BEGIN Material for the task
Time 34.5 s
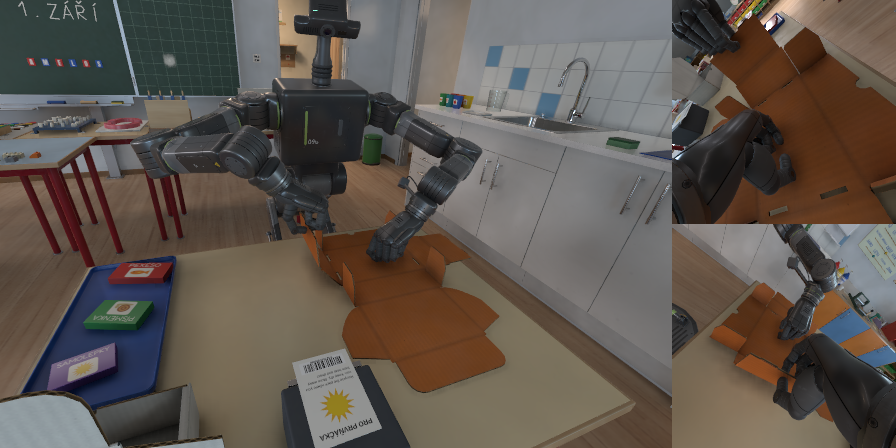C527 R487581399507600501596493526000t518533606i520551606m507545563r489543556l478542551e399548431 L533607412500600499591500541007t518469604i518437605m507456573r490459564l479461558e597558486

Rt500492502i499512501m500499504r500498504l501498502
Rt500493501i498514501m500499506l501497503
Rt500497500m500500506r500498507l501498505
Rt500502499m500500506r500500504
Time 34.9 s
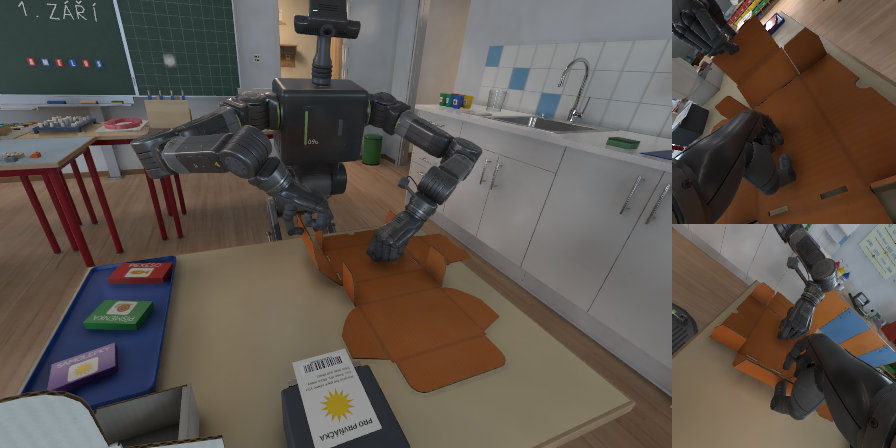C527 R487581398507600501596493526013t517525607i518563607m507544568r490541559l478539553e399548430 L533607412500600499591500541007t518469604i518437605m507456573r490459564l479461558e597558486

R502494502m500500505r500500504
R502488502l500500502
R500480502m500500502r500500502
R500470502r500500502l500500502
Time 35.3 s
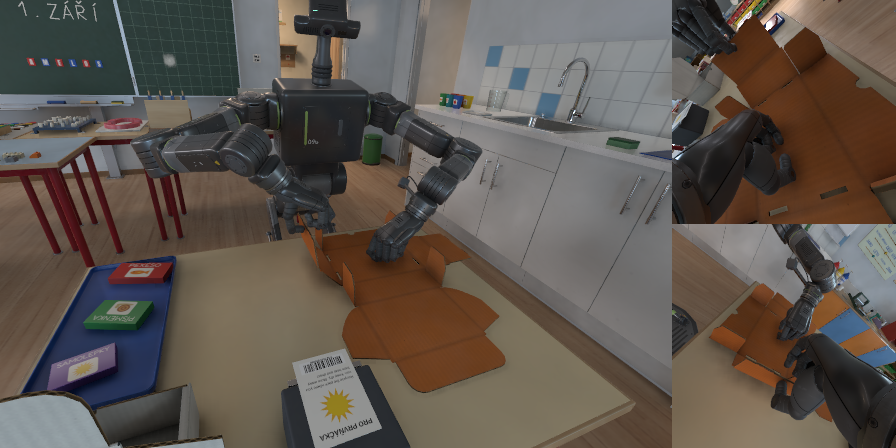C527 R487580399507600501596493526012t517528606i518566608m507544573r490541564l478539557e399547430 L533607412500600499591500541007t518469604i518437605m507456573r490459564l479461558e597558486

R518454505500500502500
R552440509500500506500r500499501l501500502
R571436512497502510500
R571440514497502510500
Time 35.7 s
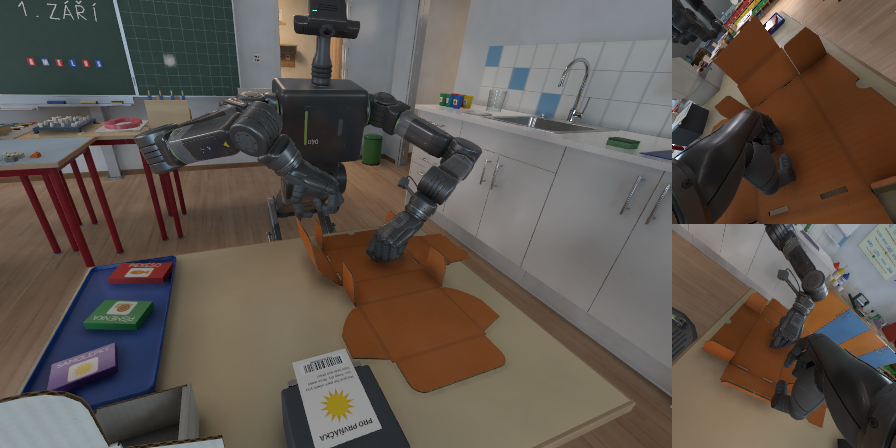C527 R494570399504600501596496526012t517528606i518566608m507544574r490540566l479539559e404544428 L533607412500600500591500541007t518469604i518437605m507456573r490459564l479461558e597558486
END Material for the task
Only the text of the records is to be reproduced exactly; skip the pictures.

Time 34.5 s
C527 R487581399507600501596493526000t518533606i520551606m507545563r489543556l478542551e399548431 L533607412500600499591500541007t518469604i518437605m507456573r490459564l479461558e597558486

Rt500492502i499512501m500499504r500498504l501498502
Rt500493501i498514501m500499506l501497503
Rt500497500m500500506r500498507l501498505
Rt500502499m500500506r500500504
Time 34.9 s
C527 R487581398507600501596493526013t517525607i518563607m507544568r490541559l478539553e399548430 L533607412500600499591500541007t518469604i518437605m507456573r490459564l479461558e597558486

R502494502m500500505r500500504
R502488502l500500502
R500480502m500500502r500500502
R500470502r500500502l500500502
Time 35.3 s
C527 R487580399507600501596493526012t517528606i518566608m507544573r490541564l478539557e399547430 L533607412500600499591500541007t518469604i518437605m507456573r490459564l479461558e597558486

R518454505500500502500
R552440509500500506500r500499501l501500502
R571436512497502510500
R571440514497502510500
Time 35.7 s
C527 R494570399504600501596496526012t517528606i518566608m507544574r490540566l479539559e404544428 L533607412500600500591500541007t518469604i518437605m507456573r490459564l479461558e597558486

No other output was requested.